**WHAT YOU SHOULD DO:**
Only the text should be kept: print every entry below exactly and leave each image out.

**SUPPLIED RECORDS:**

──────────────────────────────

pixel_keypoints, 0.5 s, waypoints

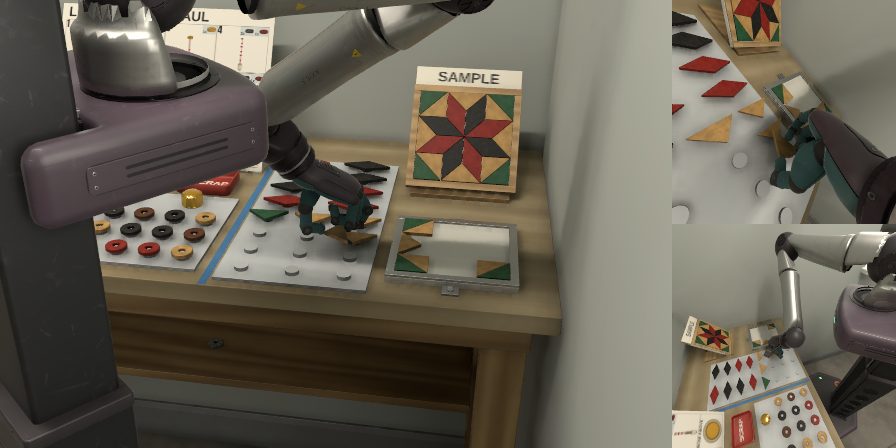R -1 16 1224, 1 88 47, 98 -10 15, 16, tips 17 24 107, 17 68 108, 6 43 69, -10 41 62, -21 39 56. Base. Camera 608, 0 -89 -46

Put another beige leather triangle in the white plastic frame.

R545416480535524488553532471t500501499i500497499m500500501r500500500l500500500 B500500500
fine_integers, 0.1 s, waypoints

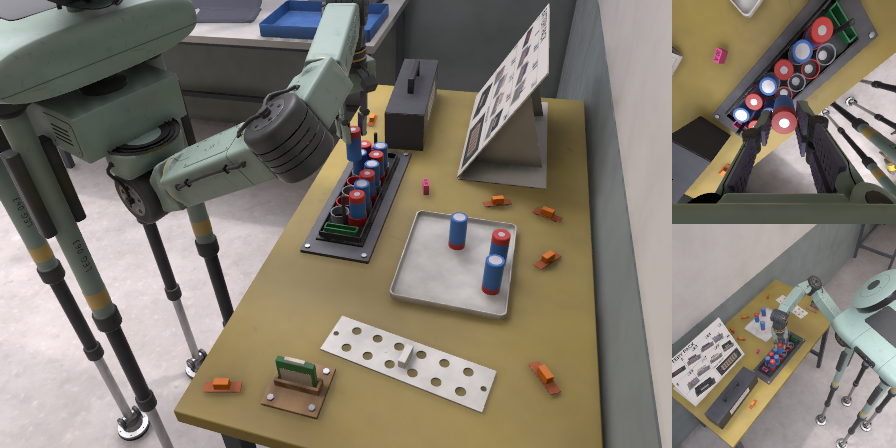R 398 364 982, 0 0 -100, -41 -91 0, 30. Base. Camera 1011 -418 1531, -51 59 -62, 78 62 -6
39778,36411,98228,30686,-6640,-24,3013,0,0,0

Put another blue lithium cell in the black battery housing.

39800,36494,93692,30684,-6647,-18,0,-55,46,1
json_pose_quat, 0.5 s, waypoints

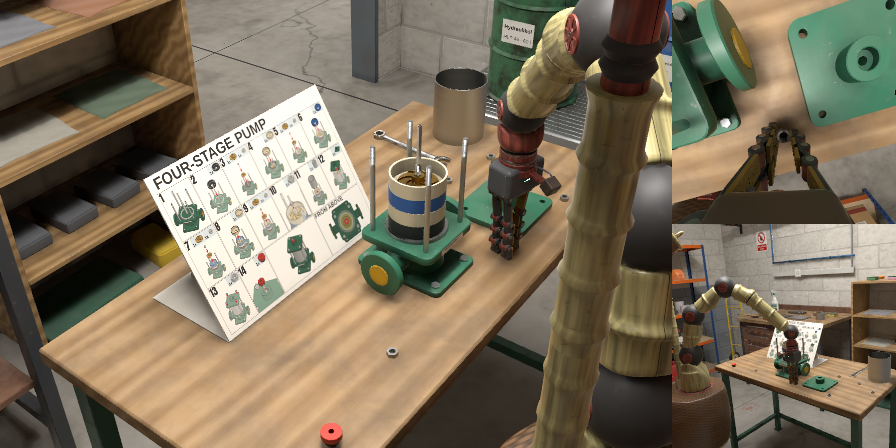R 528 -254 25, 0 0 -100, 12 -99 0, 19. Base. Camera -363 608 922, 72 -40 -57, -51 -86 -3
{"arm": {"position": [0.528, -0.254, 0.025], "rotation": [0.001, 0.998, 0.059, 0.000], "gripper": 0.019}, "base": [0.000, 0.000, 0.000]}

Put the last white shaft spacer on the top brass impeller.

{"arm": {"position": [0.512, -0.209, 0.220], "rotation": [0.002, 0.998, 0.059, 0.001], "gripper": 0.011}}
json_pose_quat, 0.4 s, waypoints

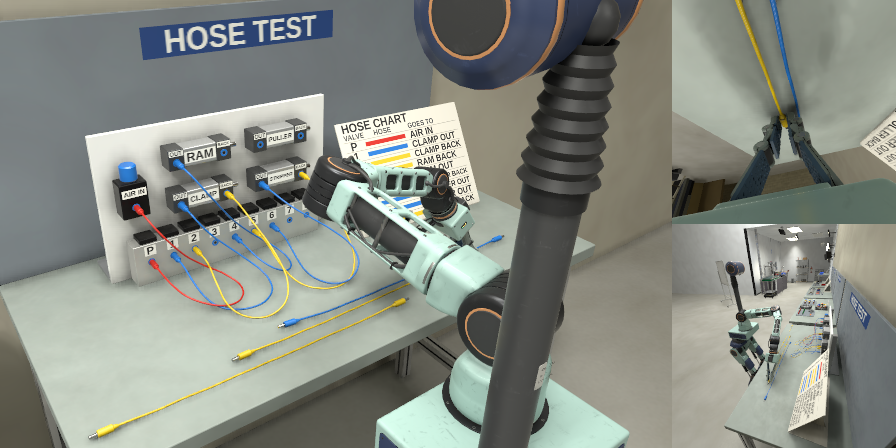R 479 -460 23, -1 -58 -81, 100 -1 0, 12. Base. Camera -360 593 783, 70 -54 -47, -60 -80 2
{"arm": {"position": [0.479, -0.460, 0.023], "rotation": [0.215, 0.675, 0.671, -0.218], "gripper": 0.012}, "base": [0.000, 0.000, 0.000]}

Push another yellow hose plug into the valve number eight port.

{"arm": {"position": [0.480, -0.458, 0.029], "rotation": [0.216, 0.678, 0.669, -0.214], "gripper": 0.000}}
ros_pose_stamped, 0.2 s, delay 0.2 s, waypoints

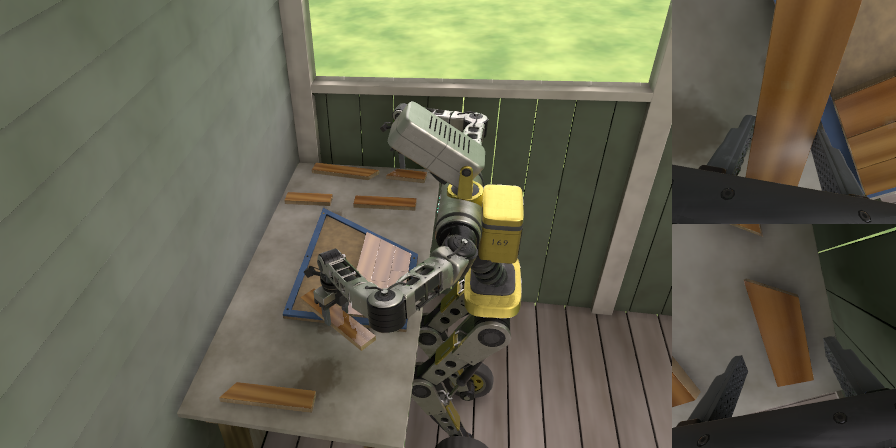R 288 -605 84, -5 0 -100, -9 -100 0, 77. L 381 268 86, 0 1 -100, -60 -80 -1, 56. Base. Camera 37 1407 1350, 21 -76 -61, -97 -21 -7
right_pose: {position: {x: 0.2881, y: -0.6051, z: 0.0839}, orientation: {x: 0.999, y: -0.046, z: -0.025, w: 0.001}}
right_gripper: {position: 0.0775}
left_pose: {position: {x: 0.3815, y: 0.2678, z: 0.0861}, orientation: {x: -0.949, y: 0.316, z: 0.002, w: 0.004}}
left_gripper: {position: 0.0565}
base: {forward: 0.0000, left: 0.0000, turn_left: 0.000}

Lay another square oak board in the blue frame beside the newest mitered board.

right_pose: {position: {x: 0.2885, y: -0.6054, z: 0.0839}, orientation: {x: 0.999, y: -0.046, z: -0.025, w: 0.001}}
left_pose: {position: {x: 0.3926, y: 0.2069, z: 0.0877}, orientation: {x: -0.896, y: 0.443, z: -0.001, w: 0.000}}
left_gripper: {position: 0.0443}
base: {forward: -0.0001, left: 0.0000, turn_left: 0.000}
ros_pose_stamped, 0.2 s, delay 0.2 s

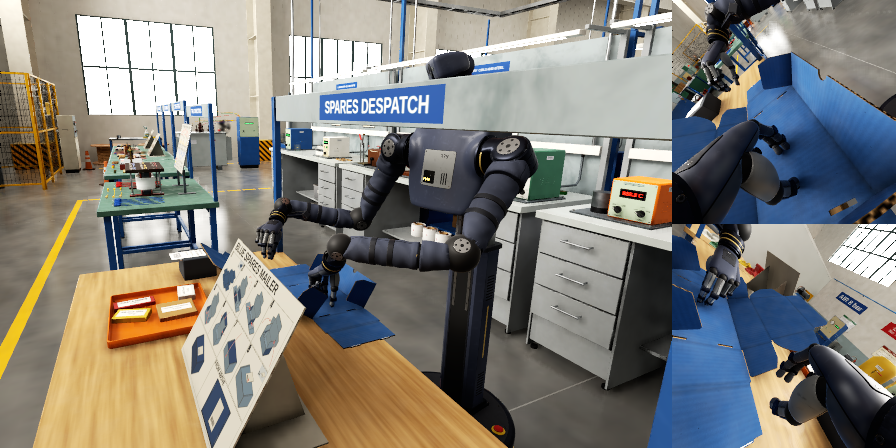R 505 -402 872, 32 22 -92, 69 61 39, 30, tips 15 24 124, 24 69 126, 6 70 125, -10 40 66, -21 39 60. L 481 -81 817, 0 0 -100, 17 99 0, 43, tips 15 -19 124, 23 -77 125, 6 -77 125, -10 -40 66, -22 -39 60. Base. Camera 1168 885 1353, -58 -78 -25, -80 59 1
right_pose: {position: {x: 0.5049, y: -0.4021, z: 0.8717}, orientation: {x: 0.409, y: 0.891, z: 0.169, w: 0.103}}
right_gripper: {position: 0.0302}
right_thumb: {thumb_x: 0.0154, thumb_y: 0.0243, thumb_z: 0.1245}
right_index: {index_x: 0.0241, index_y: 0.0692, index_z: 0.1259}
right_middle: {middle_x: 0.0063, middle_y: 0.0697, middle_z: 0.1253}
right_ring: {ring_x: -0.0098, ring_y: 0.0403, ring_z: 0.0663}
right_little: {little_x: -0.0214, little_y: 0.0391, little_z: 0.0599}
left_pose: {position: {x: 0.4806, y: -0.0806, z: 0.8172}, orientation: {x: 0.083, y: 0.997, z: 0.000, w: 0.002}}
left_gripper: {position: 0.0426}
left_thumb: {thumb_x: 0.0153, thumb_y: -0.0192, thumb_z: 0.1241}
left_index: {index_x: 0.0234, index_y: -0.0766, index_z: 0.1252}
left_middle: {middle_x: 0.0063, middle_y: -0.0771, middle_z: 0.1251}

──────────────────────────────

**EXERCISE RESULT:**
pixel_keypoints, 0.5 s, waypoints

R -1 16 1224, 1 88 47, 98 -10 15, 16, tips 17 24 107, 17 68 108, 6 43 69, -10 41 62, -21 39 56. Base. Camera 608, 0 -89 -46

Put another beige leather triangle in the white plastic frame.

R545416480535524488553532471t500501499i500497499m500500501r500500500l500500500 B500500500
fine_integers, 0.1 s, waypoints

R 398 364 982, 0 0 -100, -41 -91 0, 30. Base. Camera 1011 -418 1531, -51 59 -62, 78 62 -6
39778,36411,98228,30686,-6640,-24,3013,0,0,0

Put another blue lithium cell in the black battery housing.

39800,36494,93692,30684,-6647,-18,0,-55,46,1
json_pose_quat, 0.5 s, waypoints

R 528 -254 25, 0 0 -100, 12 -99 0, 19. Base. Camera -363 608 922, 72 -40 -57, -51 -86 -3
{"arm": {"position": [0.528, -0.254, 0.025], "rotation": [0.001, 0.998, 0.059, 0.000], "gripper": 0.019}, "base": [0.000, 0.000, 0.000]}

Put the last white shaft spacer on the top brass impeller.

{"arm": {"position": [0.512, -0.209, 0.220], "rotation": [0.002, 0.998, 0.059, 0.001], "gripper": 0.011}}
json_pose_quat, 0.4 s, waypoints

R 479 -460 23, -1 -58 -81, 100 -1 0, 12. Base. Camera -360 593 783, 70 -54 -47, -60 -80 2
{"arm": {"position": [0.479, -0.460, 0.023], "rotation": [0.215, 0.675, 0.671, -0.218], "gripper": 0.012}, "base": [0.000, 0.000, 0.000]}

Push another yellow hose plug into the valve number eight port.

{"arm": {"position": [0.480, -0.458, 0.029], "rotation": [0.216, 0.678, 0.669, -0.214], "gripper": 0.000}}
ros_pose_stamped, 0.2 s, delay 0.2 s, waypoints

R 288 -605 84, -5 0 -100, -9 -100 0, 77. L 381 268 86, 0 1 -100, -60 -80 -1, 56. Base. Camera 37 1407 1350, 21 -76 -61, -97 -21 -7
right_pose: {position: {x: 0.2881, y: -0.6051, z: 0.0839}, orientation: {x: 0.999, y: -0.046, z: -0.025, w: 0.001}}
right_gripper: {position: 0.0775}
left_pose: {position: {x: 0.3815, y: 0.2678, z: 0.0861}, orientation: {x: -0.949, y: 0.316, z: 0.002, w: 0.004}}
left_gripper: {position: 0.0565}
base: {forward: 0.0000, left: 0.0000, turn_left: 0.000}

Lay another square oak board in the blue frame beside the newest mitered board.

right_pose: {position: {x: 0.2885, y: -0.6054, z: 0.0839}, orientation: {x: 0.999, y: -0.046, z: -0.025, w: 0.001}}
left_pose: {position: {x: 0.3926, y: 0.2069, z: 0.0877}, orientation: {x: -0.896, y: 0.443, z: -0.001, w: 0.000}}
left_gripper: {position: 0.0443}
base: {forward: -0.0001, left: 0.0000, turn_left: 0.000}
ros_pose_stamped, 0.2 s, delay 0.2 s

R 505 -402 872, 32 22 -92, 69 61 39, 30, tips 15 24 124, 24 69 126, 6 70 125, -10 40 66, -21 39 60. L 481 -81 817, 0 0 -100, 17 99 0, 43, tips 15 -19 124, 23 -77 125, 6 -77 125, -10 -40 66, -22 -39 60. Base. Camera 1168 885 1353, -58 -78 -25, -80 59 1
right_pose: {position: {x: 0.5049, y: -0.4021, z: 0.8717}, orientation: {x: 0.409, y: 0.891, z: 0.169, w: 0.103}}
right_gripper: {position: 0.0302}
right_thumb: {thumb_x: 0.0154, thumb_y: 0.0243, thumb_z: 0.1245}
right_index: {index_x: 0.0241, index_y: 0.0692, index_z: 0.1259}
right_middle: {middle_x: 0.0063, middle_y: 0.0697, middle_z: 0.1253}
right_ring: {ring_x: -0.0098, ring_y: 0.0403, ring_z: 0.0663}
right_little: {little_x: -0.0214, little_y: 0.0391, little_z: 0.0599}
left_pose: {position: {x: 0.4806, y: -0.0806, z: 0.8172}, orientation: {x: 0.083, y: 0.997, z: 0.000, w: 0.002}}
left_gripper: {position: 0.0426}
left_thumb: {thumb_x: 0.0153, thumb_y: -0.0192, thumb_z: 0.1241}
left_index: {index_x: 0.0234, index_y: -0.0766, index_z: 0.1252}
left_middle: {middle_x: 0.0063, middle_y: -0.0771, middle_z: 0.1251}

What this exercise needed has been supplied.